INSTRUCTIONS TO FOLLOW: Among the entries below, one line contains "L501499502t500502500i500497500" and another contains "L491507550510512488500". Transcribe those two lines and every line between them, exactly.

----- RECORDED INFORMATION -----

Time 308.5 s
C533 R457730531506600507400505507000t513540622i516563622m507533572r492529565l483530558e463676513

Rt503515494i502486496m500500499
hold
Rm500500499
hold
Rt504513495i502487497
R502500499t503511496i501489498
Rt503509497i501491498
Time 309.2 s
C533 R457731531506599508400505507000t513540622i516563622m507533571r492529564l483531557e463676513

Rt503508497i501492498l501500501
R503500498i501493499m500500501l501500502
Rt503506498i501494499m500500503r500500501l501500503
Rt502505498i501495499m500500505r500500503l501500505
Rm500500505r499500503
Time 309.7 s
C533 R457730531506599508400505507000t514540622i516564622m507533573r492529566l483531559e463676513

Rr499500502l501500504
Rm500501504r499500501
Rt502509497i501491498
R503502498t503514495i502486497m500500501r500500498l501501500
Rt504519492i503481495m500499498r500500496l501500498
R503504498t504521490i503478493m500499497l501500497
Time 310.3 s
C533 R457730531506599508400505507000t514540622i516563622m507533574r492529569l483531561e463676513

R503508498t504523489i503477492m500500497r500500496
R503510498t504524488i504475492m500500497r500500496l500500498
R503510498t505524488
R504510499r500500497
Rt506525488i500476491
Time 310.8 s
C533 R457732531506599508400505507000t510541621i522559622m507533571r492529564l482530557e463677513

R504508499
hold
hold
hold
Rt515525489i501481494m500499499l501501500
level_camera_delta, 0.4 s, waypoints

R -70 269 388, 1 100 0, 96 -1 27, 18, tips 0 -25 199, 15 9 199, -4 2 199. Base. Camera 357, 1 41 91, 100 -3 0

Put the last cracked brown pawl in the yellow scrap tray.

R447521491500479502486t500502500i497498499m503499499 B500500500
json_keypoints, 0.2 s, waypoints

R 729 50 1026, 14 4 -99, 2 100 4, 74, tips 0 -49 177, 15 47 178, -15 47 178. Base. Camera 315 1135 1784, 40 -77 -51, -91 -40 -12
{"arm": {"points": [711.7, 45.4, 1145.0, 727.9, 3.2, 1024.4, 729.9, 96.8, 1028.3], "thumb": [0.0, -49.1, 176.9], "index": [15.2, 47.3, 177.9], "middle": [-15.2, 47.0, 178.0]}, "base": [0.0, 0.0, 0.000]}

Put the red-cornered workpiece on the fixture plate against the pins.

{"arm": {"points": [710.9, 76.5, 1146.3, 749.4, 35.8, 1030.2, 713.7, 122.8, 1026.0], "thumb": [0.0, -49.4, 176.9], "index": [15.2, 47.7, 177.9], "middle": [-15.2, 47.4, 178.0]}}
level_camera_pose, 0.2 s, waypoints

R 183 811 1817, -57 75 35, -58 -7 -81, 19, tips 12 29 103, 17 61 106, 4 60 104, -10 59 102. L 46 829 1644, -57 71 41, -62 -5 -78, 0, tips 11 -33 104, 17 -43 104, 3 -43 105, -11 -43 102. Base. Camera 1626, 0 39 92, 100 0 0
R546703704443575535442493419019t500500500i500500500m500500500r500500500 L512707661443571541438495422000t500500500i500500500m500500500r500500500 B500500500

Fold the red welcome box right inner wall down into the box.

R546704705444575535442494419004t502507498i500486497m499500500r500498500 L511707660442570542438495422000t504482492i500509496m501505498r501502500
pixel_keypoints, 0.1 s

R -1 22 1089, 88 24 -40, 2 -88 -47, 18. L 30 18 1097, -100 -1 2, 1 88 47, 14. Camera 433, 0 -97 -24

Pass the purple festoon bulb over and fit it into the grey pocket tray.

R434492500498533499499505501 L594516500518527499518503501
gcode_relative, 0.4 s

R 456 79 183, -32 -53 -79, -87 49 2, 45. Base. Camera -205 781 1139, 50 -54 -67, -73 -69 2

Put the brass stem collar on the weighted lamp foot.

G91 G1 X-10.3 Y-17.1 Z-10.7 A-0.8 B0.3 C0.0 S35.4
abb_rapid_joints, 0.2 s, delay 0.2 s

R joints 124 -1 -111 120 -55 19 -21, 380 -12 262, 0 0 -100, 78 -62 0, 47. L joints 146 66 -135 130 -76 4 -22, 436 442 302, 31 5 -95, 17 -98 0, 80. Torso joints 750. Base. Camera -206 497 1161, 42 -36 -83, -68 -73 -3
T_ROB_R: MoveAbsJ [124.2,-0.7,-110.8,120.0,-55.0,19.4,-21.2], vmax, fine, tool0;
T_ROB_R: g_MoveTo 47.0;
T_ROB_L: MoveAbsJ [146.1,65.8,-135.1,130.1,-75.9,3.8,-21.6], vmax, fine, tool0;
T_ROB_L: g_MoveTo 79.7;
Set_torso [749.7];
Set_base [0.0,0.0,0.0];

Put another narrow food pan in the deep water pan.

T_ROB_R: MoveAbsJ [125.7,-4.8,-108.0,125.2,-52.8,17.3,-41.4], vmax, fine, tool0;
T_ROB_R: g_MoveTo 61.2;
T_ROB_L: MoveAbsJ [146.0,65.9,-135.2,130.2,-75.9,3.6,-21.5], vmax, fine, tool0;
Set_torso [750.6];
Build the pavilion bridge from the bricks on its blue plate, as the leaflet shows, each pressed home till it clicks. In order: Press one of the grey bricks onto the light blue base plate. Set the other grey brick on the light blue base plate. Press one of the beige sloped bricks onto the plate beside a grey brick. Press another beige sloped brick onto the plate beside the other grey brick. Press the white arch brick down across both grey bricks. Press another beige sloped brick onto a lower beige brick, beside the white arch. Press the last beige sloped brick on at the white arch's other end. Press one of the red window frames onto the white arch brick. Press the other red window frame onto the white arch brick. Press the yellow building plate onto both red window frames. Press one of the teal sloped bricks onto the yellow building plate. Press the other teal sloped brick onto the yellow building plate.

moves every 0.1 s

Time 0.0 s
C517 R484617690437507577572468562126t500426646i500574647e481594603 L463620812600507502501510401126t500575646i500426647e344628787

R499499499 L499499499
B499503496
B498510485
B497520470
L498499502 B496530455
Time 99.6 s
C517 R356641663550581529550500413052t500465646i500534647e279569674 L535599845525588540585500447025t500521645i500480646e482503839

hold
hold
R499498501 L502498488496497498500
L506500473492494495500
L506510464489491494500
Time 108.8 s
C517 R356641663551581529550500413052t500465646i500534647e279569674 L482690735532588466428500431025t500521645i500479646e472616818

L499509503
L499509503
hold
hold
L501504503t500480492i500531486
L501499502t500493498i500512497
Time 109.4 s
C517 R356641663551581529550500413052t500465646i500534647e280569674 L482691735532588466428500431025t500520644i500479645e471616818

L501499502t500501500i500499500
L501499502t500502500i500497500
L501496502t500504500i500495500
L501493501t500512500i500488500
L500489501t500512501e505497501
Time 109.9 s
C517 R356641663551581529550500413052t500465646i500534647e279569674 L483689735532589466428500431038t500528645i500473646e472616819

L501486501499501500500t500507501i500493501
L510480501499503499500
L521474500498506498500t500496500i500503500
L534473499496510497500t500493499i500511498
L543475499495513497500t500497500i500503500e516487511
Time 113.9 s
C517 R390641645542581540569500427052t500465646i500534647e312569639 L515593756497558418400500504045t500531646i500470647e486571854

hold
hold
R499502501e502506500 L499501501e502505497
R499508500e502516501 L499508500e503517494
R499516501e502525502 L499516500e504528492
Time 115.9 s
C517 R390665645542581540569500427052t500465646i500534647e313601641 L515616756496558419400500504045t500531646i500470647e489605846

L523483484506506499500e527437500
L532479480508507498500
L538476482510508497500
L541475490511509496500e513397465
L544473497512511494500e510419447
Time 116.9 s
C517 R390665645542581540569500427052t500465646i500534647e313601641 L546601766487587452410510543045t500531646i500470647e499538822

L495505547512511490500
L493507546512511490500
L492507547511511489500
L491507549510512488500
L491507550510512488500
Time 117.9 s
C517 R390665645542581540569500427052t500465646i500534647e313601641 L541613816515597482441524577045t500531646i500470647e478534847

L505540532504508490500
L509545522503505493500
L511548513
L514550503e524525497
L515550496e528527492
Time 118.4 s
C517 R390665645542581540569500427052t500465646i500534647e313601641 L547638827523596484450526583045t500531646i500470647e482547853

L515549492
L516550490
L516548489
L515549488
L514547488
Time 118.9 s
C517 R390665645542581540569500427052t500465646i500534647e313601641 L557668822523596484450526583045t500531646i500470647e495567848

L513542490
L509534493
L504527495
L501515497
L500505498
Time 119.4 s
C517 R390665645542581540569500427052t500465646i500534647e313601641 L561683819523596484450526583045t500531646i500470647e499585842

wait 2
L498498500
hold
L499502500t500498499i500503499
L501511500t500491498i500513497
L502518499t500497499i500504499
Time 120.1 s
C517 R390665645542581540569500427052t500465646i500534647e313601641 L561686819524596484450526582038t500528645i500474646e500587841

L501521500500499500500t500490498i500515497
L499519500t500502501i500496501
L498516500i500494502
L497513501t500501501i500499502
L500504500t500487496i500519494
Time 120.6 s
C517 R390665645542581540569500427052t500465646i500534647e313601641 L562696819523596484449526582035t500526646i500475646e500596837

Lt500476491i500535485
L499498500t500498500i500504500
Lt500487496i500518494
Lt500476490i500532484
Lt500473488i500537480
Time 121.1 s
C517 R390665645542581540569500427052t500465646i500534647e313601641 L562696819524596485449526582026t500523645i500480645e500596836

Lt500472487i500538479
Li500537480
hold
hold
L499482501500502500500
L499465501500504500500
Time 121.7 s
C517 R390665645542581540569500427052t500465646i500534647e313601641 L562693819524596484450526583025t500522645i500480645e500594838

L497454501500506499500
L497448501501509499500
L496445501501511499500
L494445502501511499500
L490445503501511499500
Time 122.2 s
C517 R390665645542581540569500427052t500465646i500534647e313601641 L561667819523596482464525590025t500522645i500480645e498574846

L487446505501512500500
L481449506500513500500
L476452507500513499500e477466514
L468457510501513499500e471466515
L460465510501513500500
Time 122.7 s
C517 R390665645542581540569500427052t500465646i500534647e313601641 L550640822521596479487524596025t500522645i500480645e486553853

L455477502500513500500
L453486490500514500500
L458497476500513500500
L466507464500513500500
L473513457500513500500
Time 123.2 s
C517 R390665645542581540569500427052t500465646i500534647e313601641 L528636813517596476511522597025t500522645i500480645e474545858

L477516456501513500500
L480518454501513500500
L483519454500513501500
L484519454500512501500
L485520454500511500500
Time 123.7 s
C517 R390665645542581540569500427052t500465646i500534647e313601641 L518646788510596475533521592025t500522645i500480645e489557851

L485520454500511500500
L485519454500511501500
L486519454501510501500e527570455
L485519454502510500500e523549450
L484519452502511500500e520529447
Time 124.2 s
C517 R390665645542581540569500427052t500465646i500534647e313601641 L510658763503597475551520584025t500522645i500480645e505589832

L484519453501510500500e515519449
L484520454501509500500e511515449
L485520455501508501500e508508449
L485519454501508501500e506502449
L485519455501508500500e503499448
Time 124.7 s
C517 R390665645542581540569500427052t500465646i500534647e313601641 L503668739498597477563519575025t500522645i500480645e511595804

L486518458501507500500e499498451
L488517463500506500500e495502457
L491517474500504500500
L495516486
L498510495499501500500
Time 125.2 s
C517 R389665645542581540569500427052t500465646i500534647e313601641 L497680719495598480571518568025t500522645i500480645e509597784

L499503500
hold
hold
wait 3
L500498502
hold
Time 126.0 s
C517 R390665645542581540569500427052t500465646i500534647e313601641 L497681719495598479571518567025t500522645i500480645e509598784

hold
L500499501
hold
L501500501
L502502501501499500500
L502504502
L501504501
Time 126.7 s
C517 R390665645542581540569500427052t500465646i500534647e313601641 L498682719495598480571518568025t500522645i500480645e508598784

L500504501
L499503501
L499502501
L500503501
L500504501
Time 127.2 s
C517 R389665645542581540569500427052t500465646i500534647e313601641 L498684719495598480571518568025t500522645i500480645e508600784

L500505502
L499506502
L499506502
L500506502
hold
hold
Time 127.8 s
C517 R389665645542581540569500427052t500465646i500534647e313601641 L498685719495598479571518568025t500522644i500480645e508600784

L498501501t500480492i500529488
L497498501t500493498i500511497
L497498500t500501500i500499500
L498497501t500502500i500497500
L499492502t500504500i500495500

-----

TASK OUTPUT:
L501499502t500502500i500497500
L501496502t500504500i500495500
L501493501t500512500i500488500
L500489501t500512501e505497501
Time 109.9 s
C517 R356641663551581529550500413052t500465646i500534647e279569674 L483689735532589466428500431038t500528645i500473646e472616819

L501486501499501500500t500507501i500493501
L510480501499503499500
L521474500498506498500t500496500i500503500
L534473499496510497500t500493499i500511498
L543475499495513497500t500497500i500503500e516487511
Time 113.9 s
C517 R390641645542581540569500427052t500465646i500534647e312569639 L515593756497558418400500504045t500531646i500470647e486571854

hold
hold
R499502501e502506500 L499501501e502505497
R499508500e502516501 L499508500e503517494
R499516501e502525502 L499516500e504528492
Time 115.9 s
C517 R390665645542581540569500427052t500465646i500534647e313601641 L515616756496558419400500504045t500531646i500470647e489605846

L523483484506506499500e527437500
L532479480508507498500
L538476482510508497500
L541475490511509496500e513397465
L544473497512511494500e510419447
Time 116.9 s
C517 R390665645542581540569500427052t500465646i500534647e313601641 L546601766487587452410510543045t500531646i500470647e499538822

L495505547512511490500
L493507546512511490500
L492507547511511489500
L491507549510512488500
L491507550510512488500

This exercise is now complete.